Writing in the Sunday Times, the Home Secretary puzzlingly suggested the borderless Schengen zone was responsible for the deaths of Syrian refugees.
And she indicated that foreign students would be kicked out immediately after their courses end unless they secured top jobs.
Ms May said: “When it was first enshrined, free movement meant the freedom to move to a job, not the freedom to cross borders to look for work or claim benefits.
“Yet last year, four out of 10 EU migrants, 63,000 people, came here with no definite job whatsoever.
“This is a wake-up call for the EU. Its leaders must consider the consequences of uncontrolled migration — on wages, jobs and social cohesion of the destination nations, on the economies and societies of the rest and on the lives and welfare of those who seek to come here.”
But Campaign Against Euro-Federalism secretary John Boyd said Ms May was “mixing up” refugees fleeing from wartorn countries with the free movement of European labour.
“People are fleeing from north Africa and the Middle East because of the interference of the EU and other forces blasting Libya to pieces and not opposing Isis properly,” he said.
“The EU has to deal with mass migration in a humane manner.

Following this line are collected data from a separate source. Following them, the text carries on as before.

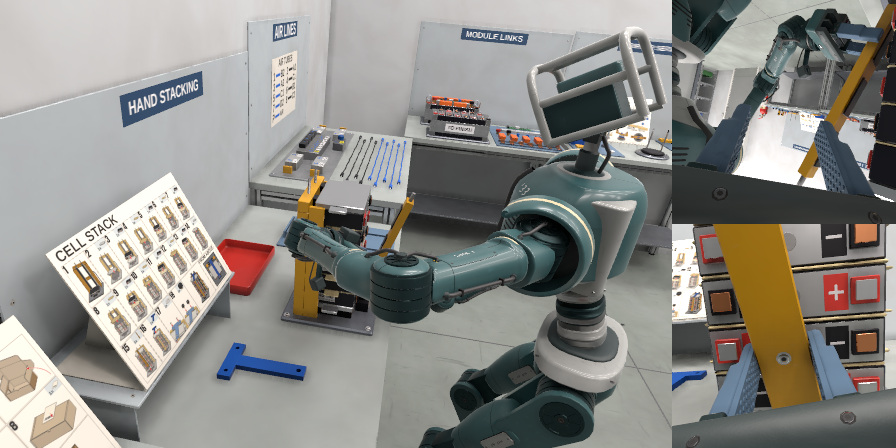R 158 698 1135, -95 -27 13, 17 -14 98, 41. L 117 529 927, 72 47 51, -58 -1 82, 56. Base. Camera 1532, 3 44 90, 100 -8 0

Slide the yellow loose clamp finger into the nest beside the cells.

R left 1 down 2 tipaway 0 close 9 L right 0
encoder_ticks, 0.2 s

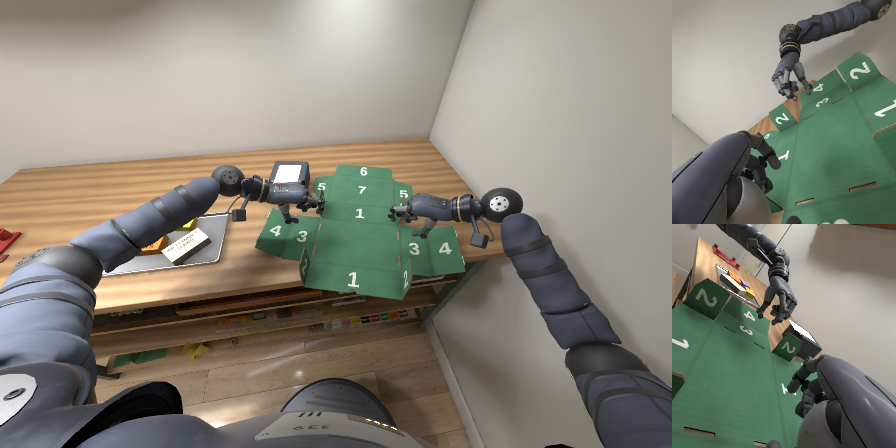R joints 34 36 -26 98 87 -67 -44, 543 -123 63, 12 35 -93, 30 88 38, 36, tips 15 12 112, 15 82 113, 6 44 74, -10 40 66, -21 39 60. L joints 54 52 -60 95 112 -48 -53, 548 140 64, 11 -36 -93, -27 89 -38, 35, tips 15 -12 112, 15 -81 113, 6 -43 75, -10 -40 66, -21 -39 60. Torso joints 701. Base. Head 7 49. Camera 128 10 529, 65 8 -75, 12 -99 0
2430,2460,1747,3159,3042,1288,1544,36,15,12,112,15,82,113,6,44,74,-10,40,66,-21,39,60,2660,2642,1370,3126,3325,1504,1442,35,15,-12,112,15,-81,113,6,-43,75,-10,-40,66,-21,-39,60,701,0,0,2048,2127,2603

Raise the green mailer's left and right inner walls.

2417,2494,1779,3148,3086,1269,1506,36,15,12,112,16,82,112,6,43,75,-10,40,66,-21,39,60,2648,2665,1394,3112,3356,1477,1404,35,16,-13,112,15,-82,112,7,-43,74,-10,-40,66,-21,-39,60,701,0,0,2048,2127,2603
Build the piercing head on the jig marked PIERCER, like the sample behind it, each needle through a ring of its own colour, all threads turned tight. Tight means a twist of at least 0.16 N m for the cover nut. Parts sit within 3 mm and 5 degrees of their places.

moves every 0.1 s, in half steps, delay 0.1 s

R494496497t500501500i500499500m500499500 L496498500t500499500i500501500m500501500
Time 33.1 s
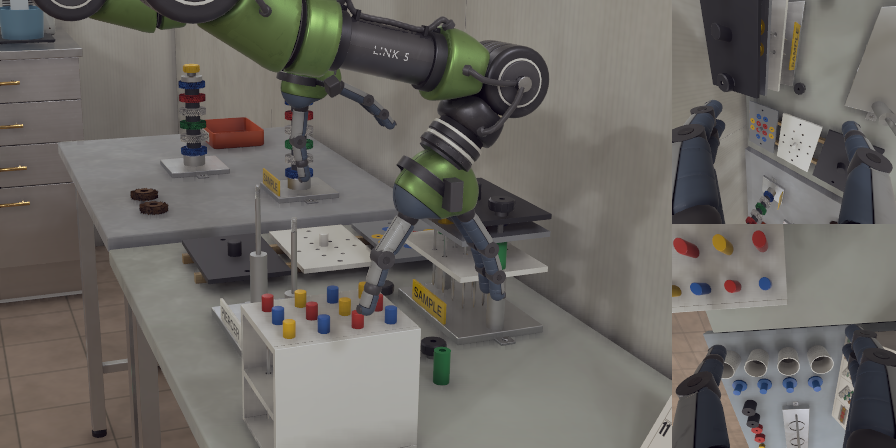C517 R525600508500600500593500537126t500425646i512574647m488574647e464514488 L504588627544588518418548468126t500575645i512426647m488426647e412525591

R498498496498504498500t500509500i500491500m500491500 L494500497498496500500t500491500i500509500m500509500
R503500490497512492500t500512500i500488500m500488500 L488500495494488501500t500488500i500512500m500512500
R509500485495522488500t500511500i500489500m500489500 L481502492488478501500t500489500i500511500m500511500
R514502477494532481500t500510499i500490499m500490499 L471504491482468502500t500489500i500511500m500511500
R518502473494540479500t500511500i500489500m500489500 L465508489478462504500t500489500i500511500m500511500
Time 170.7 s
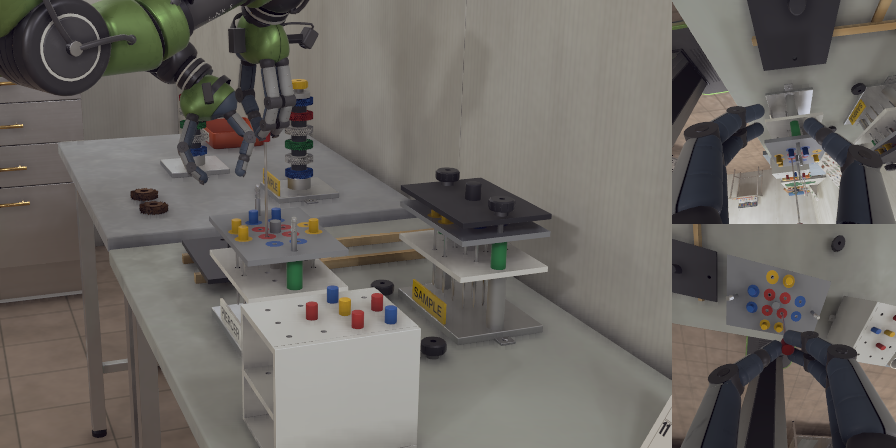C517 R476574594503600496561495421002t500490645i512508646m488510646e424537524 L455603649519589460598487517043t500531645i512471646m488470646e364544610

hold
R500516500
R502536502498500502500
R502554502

But the movement of labour is the result of the common market, which is the free movement of capital, services, goods and labour.”
Ms May also came under attack from CBI director-general John Cridland, who said the “vast majority” of migrants entering Britain were of benefit to the economy.
“Our hospitals and care homes couldn’t function without overseas workers,” he said.
“Building sites that we need to deliver more homes and big infrastructure projects would also stall [if free movement was restricted], for example.”
But the bosses’ boss also suggested the system must be geared to exclude “the minority who do not contribute.”